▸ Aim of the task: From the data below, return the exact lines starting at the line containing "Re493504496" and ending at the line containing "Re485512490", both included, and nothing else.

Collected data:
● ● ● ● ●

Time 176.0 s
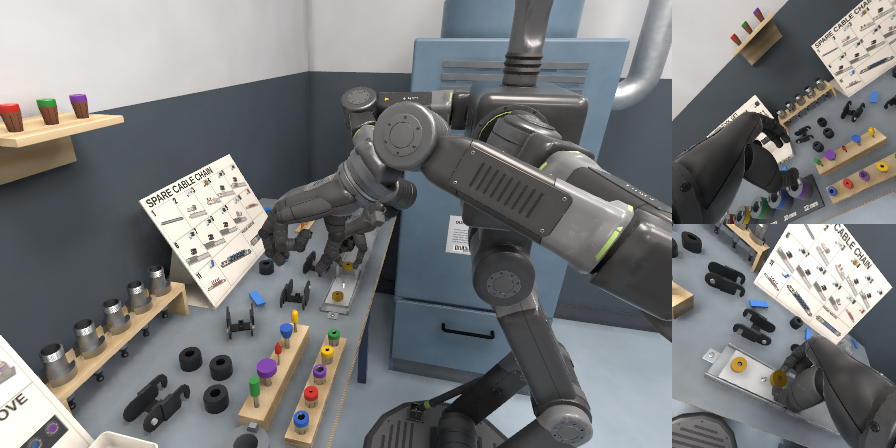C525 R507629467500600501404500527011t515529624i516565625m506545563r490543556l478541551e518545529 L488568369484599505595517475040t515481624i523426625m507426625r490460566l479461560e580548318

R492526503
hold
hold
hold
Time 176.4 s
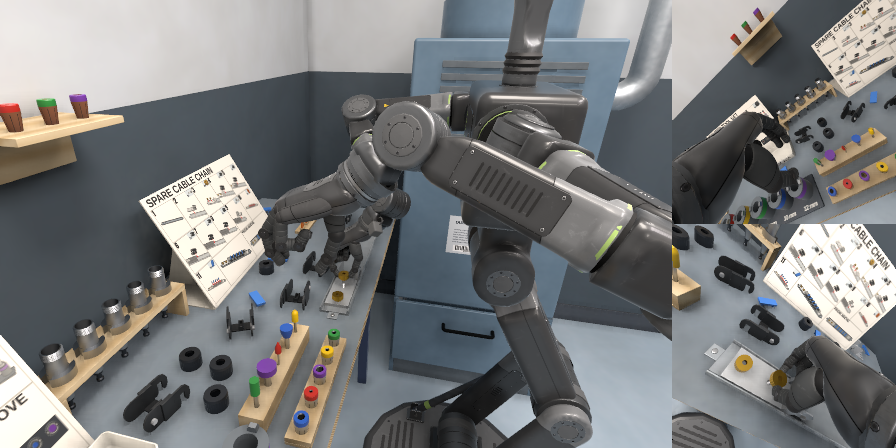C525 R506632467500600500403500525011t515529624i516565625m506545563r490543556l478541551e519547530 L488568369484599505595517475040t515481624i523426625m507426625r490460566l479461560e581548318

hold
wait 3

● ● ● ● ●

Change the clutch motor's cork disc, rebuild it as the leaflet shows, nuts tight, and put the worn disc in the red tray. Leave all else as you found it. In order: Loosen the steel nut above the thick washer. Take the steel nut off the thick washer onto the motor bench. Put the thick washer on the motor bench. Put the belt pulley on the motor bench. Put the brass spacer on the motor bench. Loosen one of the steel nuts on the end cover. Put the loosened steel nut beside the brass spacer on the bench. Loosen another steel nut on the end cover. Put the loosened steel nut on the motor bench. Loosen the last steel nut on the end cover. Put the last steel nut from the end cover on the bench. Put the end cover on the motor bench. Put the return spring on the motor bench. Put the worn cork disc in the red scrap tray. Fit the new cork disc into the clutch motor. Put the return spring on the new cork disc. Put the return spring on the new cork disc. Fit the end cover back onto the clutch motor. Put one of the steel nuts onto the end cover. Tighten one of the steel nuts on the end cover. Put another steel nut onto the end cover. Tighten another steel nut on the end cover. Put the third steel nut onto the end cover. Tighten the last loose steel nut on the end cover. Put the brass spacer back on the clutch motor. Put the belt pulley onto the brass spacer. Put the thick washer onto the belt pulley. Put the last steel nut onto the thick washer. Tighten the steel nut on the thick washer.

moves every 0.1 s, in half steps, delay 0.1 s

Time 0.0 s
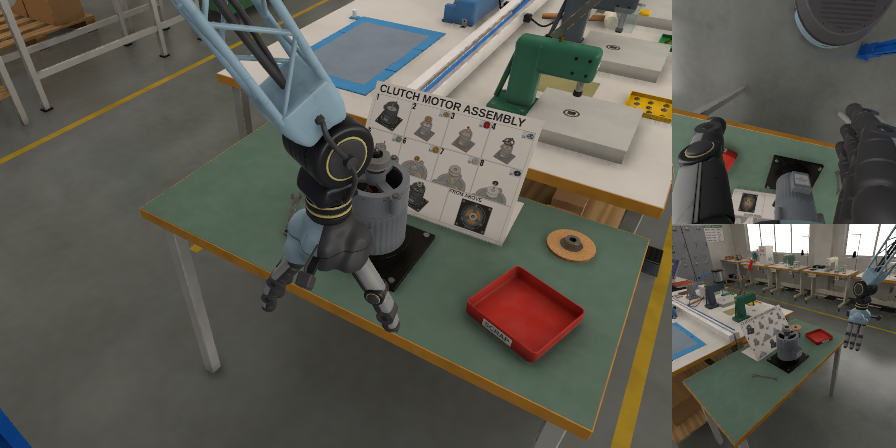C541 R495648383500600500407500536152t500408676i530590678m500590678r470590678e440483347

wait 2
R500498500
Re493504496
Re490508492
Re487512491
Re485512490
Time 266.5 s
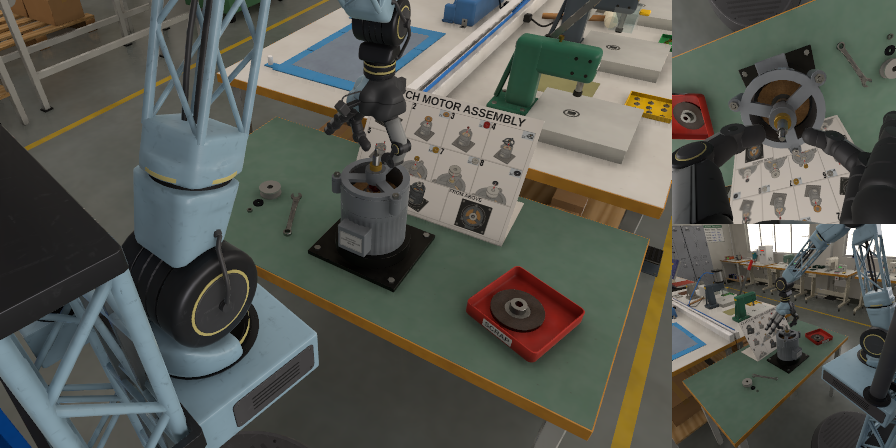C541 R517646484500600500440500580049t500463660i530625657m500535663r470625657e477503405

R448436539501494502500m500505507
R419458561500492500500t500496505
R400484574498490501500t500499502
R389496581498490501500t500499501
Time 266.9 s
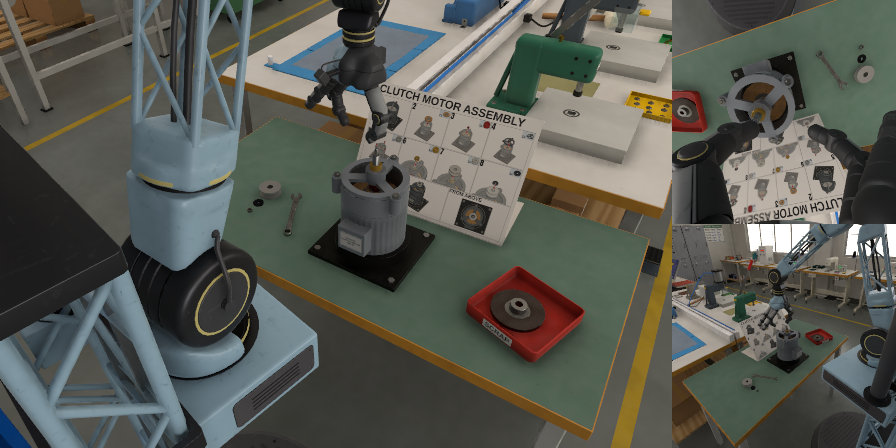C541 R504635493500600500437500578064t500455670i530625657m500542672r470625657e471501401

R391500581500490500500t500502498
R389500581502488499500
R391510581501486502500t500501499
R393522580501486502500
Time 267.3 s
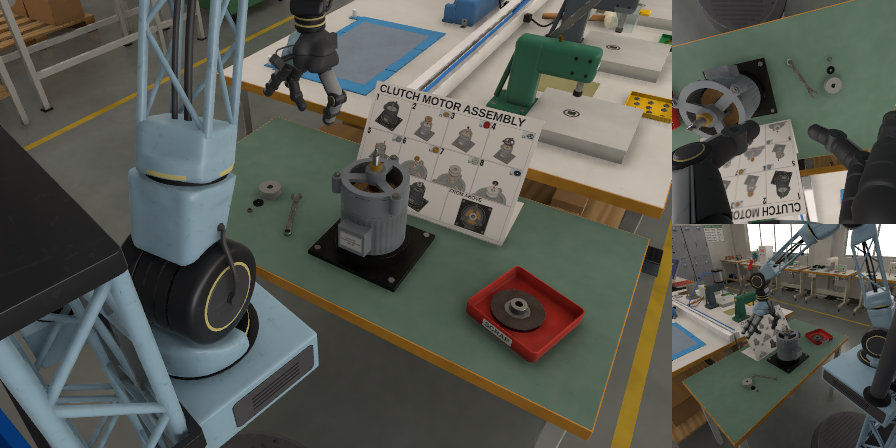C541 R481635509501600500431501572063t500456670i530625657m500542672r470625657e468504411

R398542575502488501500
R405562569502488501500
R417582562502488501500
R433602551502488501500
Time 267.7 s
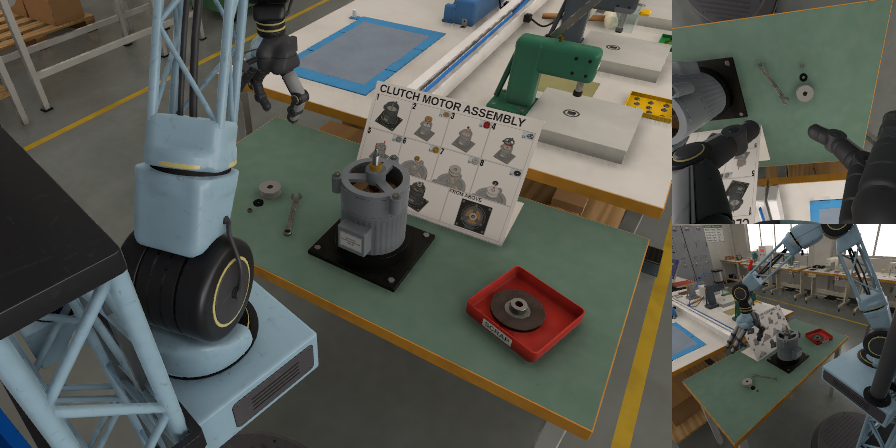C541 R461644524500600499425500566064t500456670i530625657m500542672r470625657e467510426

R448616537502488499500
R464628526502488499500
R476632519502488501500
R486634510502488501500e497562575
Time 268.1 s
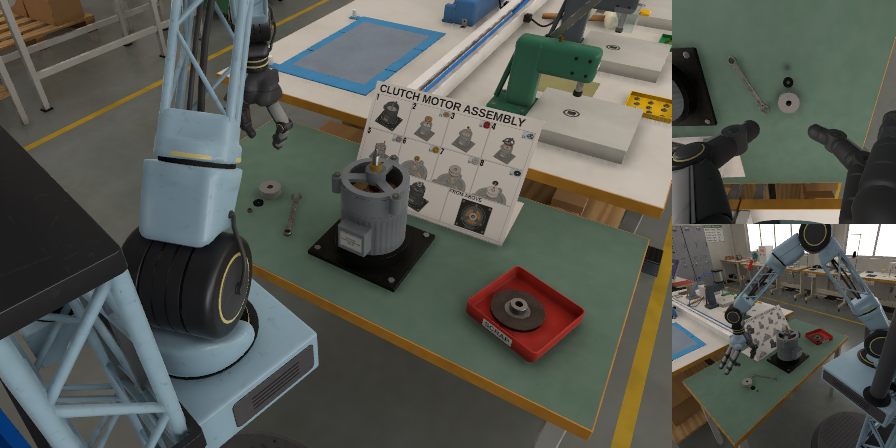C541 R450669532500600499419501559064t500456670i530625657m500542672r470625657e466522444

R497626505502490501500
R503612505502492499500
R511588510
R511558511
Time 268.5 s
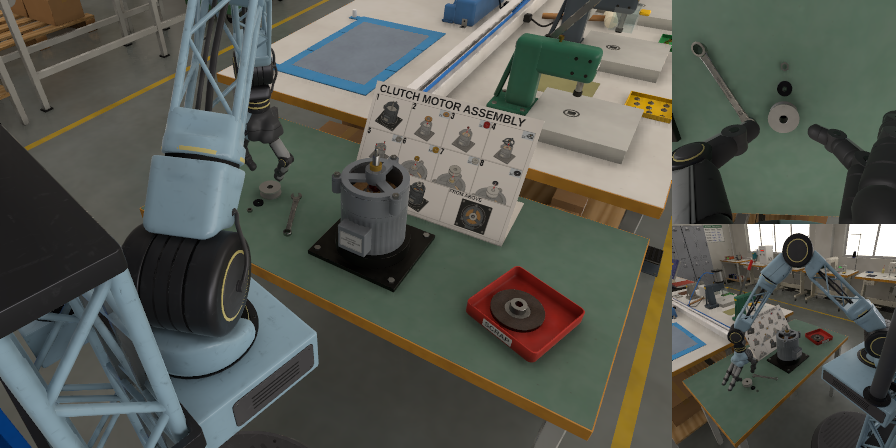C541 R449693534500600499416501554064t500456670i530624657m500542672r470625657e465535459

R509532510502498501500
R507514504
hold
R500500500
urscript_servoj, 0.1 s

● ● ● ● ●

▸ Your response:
Re493504496
Re490508492
Re487512491
Re485512490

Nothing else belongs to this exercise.